Estas questões pessoais irritam-me de maneira que não posso ir adiante. Sacrifico o resto da semana.

Não trato sequer da reunião de proprietários e operários, que se realizou quinta-feira no salão do Centro do Partido Operário, a fim de protestar contra uma postura; fato importante pela definição que dá ao socialismo brasileiro. Com efeito, muita gente, que julga das coisas pelos nomes, andava aterrada com a entrada do socialismo na nossa sociedade, ao que eu respondia: 1°, que as idéias diferem dos chapéus, ou que os chapéus entram na cabeça mais facilmente que as idéias, — e, a rigor, é o contrário, é a cabeça que entra nos chapéus; 2°, que a necessidade das coisas é que traz as coisas, e não basta ser batizado para ser cristão. Às vezes nem basta ser provedor de Ordem Terceira.

Outrossim, não me refiro ao pugilato paraguaio, que aliás dava para vinte ou trinta linhas. A influenza argentina (moléstia) com os quatorze mil atacados de Buenos Aires merecia outras tantas linhas, para o único fim de dizer que um afilhado meu, doutor em medicina, pensa que o homem é o condutor pronto e seguro do bacilo daquela terrível peste, mas que eu não acredito, nem no bacilo do mal, nem na balela, que é alemã. Gente alemã, quando não tem que fazer, inventa micróbios.

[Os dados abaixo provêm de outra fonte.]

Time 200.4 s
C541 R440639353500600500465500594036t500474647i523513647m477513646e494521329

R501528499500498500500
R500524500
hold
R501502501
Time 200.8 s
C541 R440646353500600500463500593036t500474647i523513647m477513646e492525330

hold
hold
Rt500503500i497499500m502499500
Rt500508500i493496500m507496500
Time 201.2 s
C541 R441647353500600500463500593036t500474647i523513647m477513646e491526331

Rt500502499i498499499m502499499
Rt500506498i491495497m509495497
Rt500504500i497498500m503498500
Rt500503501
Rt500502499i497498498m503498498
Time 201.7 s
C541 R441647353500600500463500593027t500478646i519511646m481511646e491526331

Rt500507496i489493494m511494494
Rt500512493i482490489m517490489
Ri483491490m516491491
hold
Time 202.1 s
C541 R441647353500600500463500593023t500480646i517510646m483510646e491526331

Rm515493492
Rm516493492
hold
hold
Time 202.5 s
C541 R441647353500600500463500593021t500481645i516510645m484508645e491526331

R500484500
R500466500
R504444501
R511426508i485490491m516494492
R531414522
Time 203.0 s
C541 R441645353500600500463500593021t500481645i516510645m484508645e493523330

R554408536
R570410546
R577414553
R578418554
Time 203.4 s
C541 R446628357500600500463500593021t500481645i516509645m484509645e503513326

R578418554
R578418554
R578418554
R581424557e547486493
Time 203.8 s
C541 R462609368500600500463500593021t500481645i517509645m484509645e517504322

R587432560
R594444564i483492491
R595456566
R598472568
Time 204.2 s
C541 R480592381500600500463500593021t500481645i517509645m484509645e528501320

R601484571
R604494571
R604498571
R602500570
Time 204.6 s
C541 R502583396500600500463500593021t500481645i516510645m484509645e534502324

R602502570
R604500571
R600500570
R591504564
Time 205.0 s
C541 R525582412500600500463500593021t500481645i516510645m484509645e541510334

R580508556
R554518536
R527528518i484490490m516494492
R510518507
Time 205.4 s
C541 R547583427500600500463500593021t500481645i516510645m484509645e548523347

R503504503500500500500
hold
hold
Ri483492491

Excluo os negócios de Mato Grosso, o serviço dos bondes de Botafogo e Laranjeiras, as liquidações de companhias, os editais, as prisões, as incorporações e as desincorporações. Uma só coisa me levará algumas linhas, e poucas em comparação com o valor da matéria. Sim, chegou, está aí, não tarda... Não tarda a aparecer ou a chegar a companhia lírica. Tudo cessa diante da música. Política, Estados, finanças, desmoronamentos, trabalhos legislativos, narcóticos, tudo cessa diante da bela ópera, do belo soprano e do belo tenor. É a nossa única paixão, — a maior, pelo menos. Tout finit par des chansons, em França. No Brasil, tout finit par des opéras, et même un peu par des operettes... Tiens! J’ai oublié ma langue.

- Machado de Assis, "A semana". Publicado originalmente na Gazeta de Notícias, Rio de Janeiro, 5 de junho de 1892 | Obra Completa de Machado de Assis. Rio de Janeiro: Nova Aguilar, Vol. III, 1994.